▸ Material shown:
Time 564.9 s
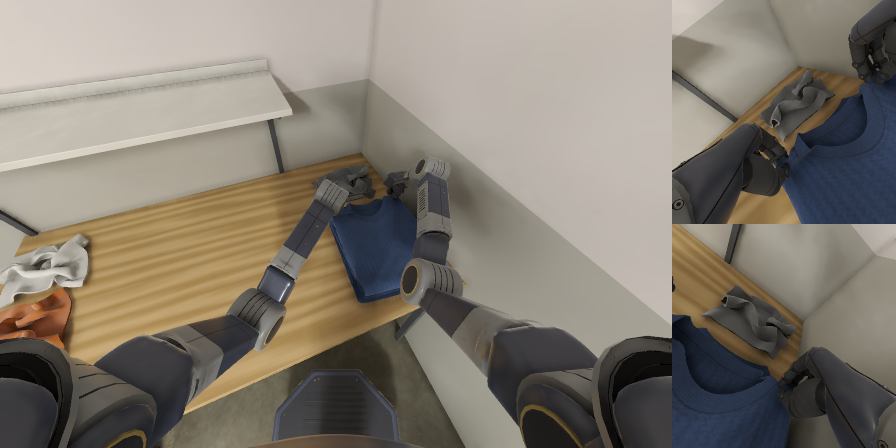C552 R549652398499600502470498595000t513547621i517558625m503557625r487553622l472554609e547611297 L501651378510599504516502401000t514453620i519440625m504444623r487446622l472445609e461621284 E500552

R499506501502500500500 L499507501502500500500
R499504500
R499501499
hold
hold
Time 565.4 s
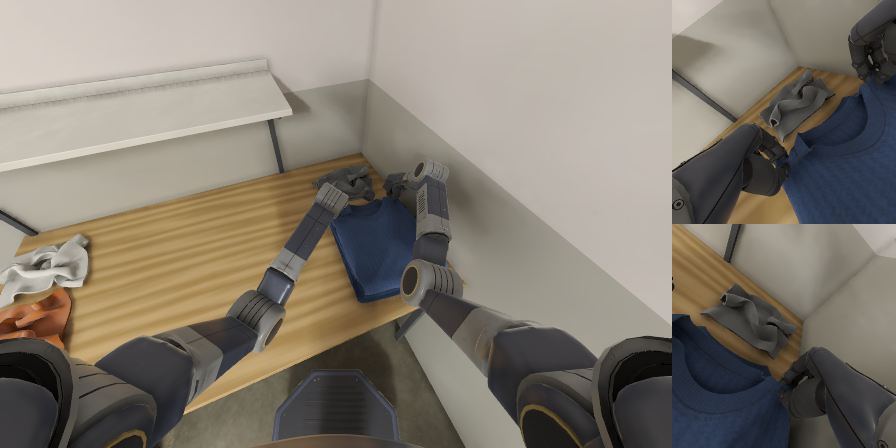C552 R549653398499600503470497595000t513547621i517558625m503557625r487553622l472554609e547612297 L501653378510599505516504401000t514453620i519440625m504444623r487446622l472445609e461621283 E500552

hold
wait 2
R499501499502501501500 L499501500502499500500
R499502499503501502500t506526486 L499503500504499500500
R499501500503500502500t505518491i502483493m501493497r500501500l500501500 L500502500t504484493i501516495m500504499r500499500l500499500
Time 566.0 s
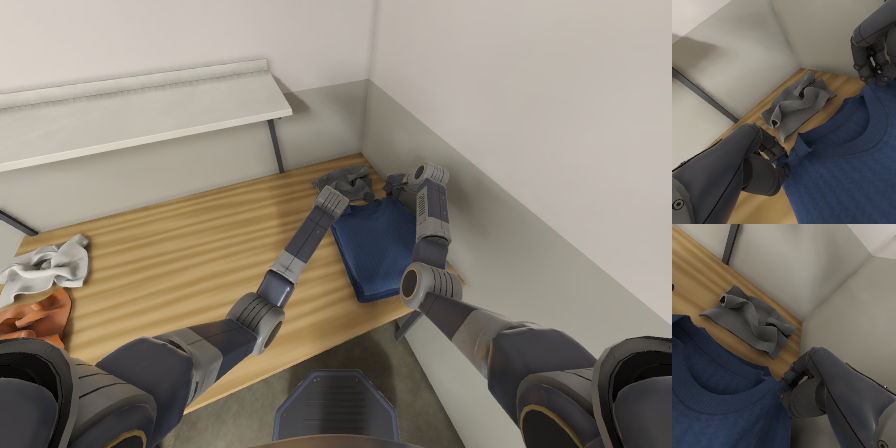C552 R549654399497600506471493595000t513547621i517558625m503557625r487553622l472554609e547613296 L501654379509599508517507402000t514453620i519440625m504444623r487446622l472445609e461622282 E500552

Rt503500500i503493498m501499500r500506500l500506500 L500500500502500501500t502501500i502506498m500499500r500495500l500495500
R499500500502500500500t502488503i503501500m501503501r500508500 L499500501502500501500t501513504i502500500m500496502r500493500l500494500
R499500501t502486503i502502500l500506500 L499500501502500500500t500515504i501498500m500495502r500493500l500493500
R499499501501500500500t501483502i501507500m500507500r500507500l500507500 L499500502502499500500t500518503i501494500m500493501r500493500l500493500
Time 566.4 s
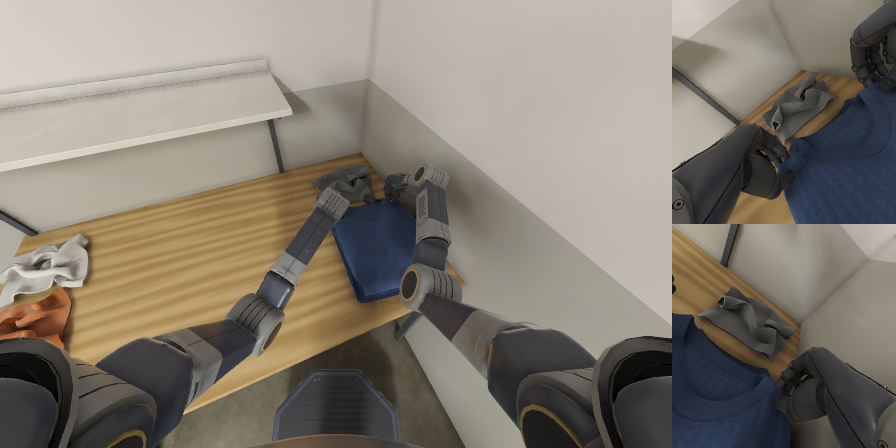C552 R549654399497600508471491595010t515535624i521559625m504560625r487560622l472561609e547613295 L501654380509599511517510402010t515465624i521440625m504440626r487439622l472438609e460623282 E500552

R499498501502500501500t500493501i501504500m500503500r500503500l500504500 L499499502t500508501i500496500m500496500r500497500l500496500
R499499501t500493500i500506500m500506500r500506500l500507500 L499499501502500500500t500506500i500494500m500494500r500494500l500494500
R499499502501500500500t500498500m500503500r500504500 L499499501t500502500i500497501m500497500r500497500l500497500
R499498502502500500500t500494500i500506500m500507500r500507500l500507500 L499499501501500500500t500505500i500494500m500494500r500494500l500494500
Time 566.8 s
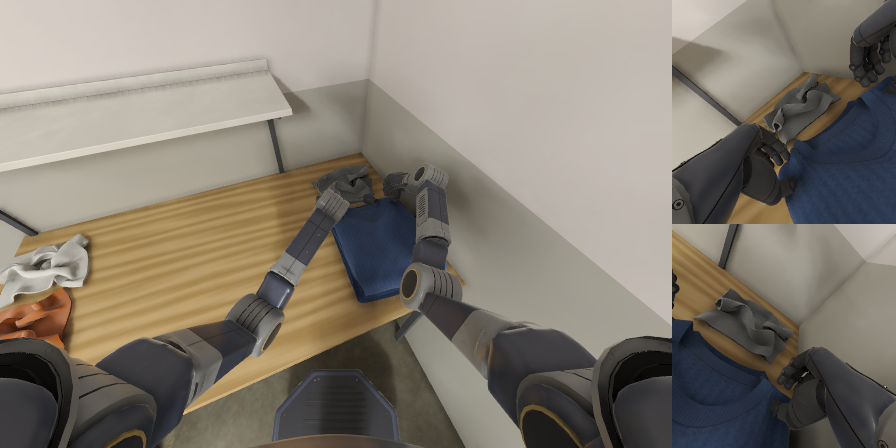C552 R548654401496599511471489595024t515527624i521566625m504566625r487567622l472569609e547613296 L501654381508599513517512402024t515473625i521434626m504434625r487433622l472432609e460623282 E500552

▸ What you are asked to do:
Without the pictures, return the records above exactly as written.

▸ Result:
Time 564.9 s
C552 R549652398499600502470498595000t513547621i517558625m503557625r487553622l472554609e547611297 L501651378510599504516502401000t514453620i519440625m504444623r487446622l472445609e461621284 E500552

R499506501502500500500 L499507501502500500500
R499504500
R499501499
hold
hold
Time 565.4 s
C552 R549653398499600503470497595000t513547621i517558625m503557625r487553622l472554609e547612297 L501653378510599505516504401000t514453620i519440625m504444623r487446622l472445609e461621283 E500552

hold
wait 2
R499501499502501501500 L499501500502499500500
R499502499503501502500t506526486 L499503500504499500500
R499501500503500502500t505518491i502483493m501493497r500501500l500501500 L500502500t504484493i501516495m500504499r500499500l500499500
Time 566.0 s
C552 R549654399497600506471493595000t513547621i517558625m503557625r487553622l472554609e547613296 L501654379509599508517507402000t514453620i519440625m504444623r487446622l472445609e461622282 E500552

Rt503500500i503493498m501499500r500506500l500506500 L500500500502500501500t502501500i502506498m500499500r500495500l500495500
R499500500502500500500t502488503i503501500m501503501r500508500 L499500501502500501500t501513504i502500500m500496502r500493500l500494500
R499500501t502486503i502502500l500506500 L499500501502500500500t500515504i501498500m500495502r500493500l500493500
R499499501501500500500t501483502i501507500m500507500r500507500l500507500 L499500502502499500500t500518503i501494500m500493501r500493500l500493500
Time 566.4 s
C552 R549654399497600508471491595010t515535624i521559625m504560625r487560622l472561609e547613295 L501654380509599511517510402010t515465624i521440625m504440626r487439622l472438609e460623282 E500552

R499498501502500501500t500493501i501504500m500503500r500503500l500504500 L499499502t500508501i500496500m500496500r500497500l500496500
R499499501t500493500i500506500m500506500r500506500l500507500 L499499501502500500500t500506500i500494500m500494500r500494500l500494500
R499499502501500500500t500498500m500503500r500504500 L499499501t500502500i500497501m500497500r500497500l500497500
R499498502502500500500t500494500i500506500m500507500r500507500l500507500 L499499501501500500500t500505500i500494500m500494500r500494500l500494500
Time 566.8 s
C552 R548654401496599511471489595024t515527624i521566625m504566625r487567622l472569609e547613296 L501654381508599513517512402024t515473625i521434626m504434625r487433622l472432609e460623282 E500552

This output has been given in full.